The 28-page lawsuit says that although the online food delivery platform aggressively claims to charge flat, low-cost delivery fees, DoorDash has instead hidden a portion of its delivery fees in a line item called “fees and estimated tax.” According to the suit, hidden within a customer’s “fees and estimated tax” is an additional “service fee” that amounts to nothing more than a “delivery fee in disguise.”
“This ‘Service Fee’—which is itself obscured from users and bundled with a sales tax—amounts to an additional 15% of the food order amount,” the lawsuit says.
As the case tells it, this additional charge is not a service fee at all given the only “service” DoorDash provides is food delivery. Rather, the “service fee” is by definition an additional hidden delivery fee the company obscures intentionally, the lawsuit alleges.
The complaint also alleges DoorDash secretly marks up food prices for delivery orders by 20 to 25 percent without informing customers. Per the case, this mark-up is essentially another hidden delivery fee.
“In other words, the identical food costs more when ordered through the DoorDash app than it does when ordered in person at a restaurant or through the restaurant’s own website or app,” the filing says. “Because DoorDash’s only function is to provide food delivery services, this price differential is another hidden delivery fee.”
As a result of the foregoing, DoorDash’s promise of a flat, low-cost delivery fee is “patently false,” the lawsuit alleges, claiming customers have been deceived into making online food purchases they otherwise would not have made. At no point does DoorDash inform customers that the use of its delivery service will cause an increase in food prices, or that a service fee is assessed exclusively on delivery customers and is therefore, by definition, a delivery charge, the case argues.

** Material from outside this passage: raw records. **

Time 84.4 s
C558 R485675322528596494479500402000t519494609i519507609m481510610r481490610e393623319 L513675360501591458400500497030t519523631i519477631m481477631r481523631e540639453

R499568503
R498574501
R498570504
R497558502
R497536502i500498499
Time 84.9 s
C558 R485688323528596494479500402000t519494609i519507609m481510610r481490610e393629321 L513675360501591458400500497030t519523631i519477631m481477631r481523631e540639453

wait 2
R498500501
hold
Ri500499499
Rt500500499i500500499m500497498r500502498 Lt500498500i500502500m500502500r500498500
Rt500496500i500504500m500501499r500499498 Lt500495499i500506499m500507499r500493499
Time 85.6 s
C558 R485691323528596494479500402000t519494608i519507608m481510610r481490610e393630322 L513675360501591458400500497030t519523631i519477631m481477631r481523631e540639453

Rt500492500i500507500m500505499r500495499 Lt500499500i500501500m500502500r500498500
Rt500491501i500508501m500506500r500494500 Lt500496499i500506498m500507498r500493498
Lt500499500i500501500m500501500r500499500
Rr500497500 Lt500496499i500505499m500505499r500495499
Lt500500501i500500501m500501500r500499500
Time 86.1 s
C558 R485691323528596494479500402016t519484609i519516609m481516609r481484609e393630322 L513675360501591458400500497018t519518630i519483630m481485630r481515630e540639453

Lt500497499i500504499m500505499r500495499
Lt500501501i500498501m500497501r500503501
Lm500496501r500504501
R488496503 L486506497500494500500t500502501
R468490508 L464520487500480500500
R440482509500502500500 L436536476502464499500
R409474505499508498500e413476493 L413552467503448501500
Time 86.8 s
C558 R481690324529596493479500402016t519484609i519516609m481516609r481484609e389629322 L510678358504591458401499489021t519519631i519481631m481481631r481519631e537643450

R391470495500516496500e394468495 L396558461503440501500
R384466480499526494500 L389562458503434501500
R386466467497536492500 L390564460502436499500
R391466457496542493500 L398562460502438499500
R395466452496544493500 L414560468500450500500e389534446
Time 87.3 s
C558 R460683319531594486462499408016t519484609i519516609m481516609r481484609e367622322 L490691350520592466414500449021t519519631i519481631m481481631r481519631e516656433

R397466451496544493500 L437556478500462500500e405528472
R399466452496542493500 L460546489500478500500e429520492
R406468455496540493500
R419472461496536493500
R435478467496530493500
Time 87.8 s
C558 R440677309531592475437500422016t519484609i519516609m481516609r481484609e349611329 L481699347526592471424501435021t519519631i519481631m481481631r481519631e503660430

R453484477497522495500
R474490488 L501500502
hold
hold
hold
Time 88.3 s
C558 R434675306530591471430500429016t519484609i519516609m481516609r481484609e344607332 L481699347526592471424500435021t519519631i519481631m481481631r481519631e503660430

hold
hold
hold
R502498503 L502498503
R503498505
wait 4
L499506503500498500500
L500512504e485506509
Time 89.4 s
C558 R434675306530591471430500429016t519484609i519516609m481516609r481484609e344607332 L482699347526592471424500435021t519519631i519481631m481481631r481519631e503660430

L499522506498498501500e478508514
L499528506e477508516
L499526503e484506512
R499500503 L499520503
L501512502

The lawsuit looks to represent DoorDash customers nationwide who, within the applicable statute of limitations preceding the date the lawsuit was filed through the date of class certification, ordered food delivery through the app or website and were assessed higher delivery charges than represented.
The lawsuit, initially filed on November 5, 2021 in San Francisco County Court, was removed to California’s Northern District Court on January 13, 2022.